Uma pesquisa coordenada pelo Instituto de Ciências Biomédicas (ICB5) da USP em Monte Negro, Rondônia, revelou que entre 70% e 80% dos morcegos capturados estavam em áreas urbanas ou periurbanas.
O fenômeno é reflexo da destruição de habitats naturais devido ao desmatamento e às mudanças climáticas na Amazônia, que têm forçado esses animais a migrar para mais perto das cidades, segundo o professor Luís Marcelo Aranha Camargo.
“Os morcegos encontram abrigo em sótãos e galpões abandonados e acesso a alimentos graças à iluminação pública, que atrai insetos”, explica Camargo.
A pesquisa, financiada pelo Conselho Nacional de Desenvolvimento Científico e Tecnológico (CNPq), apontou um potencial risco à saúde pública. Ectoparasitos encontrados nos morcegos testaram positivo para bactérias como Rickettsia, associada à febre maculosa, e Bartonella, que pode causar febre das trincheiras e anemia febril aguda. Embora não tenham sido registrados casos de transmissão para humanos, o professor Camargo reforça a importância do monitoramento constante para prevenir impactos maiores.
Ao longo de 25 meses, os pesquisadores realizaram capturas mensais em diferentes áreas com o uso de redes de neblina e buscas ativas.

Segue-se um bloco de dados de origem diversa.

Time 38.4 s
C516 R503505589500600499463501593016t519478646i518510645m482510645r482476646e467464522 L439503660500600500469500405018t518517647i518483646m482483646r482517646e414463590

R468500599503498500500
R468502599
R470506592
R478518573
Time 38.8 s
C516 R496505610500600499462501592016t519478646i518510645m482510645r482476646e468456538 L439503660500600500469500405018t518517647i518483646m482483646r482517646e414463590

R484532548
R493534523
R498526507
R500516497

Os morcegos foram examinados por métodos não invasivos, e os ectoparasitos removidos foram analisados em colaboração com instituições como a Fiocruz, o Instituto Butantan e a Universidade Federal de Mato Grosso do Sul. Além disso, amostras de sangue dos animais estão sendo estudadas para a detecção de patógenos como protozoários do gênero Leishmania.
Outro foco da pesquisa é a leishmaniose visceral canina na região de Monte Negro. Testes rápidos realizados com 450 cães revelaram que entre 15% e 20% deles tinham anticorpos para Leishmania chagasi. Esses cães podem atuar como hospedeiros, transmitindo a doença para humanos por meio do mosquito-palha, detalha o professor Camargo. Já foram coletados 102 flebotomíneos, atualmente em análise molecular para confirmar se estão infectados.
Os pesquisadores também pretendem expandir o estudo para a transição entre a Floresta Amazônica e o Cerrado, onde ecossistemas raros podem abrigar espécies ainda desconhecidas de morcegos e parasitos. Camargo destaca o papel ecológico essencial desses animais, que ajudam no controle de pragas, na polinização e na dispersão de sementes. Ele ressalta que apenas 5% das espécies são hematófagas; a maioria consome frutas, néctar ou insetos.
“Embora no Brasil não tenhamos morcegos raposas-voadoras, nossa preocupação é entender se espécies locais podem ser afetadas pelo vírus”, afirma Camargo.
O estudo ainda investiga possíveis infecções de morcegos com variantes do SARS-CoV-2. Essa pesquisa, realizada em parceria com o Ministério da Saúde e o Instituto Butantan, visa prever potenciais surtos e é um exemplo da urgência em preservar a saúde pública frente ao avanço das mudanças ambientais.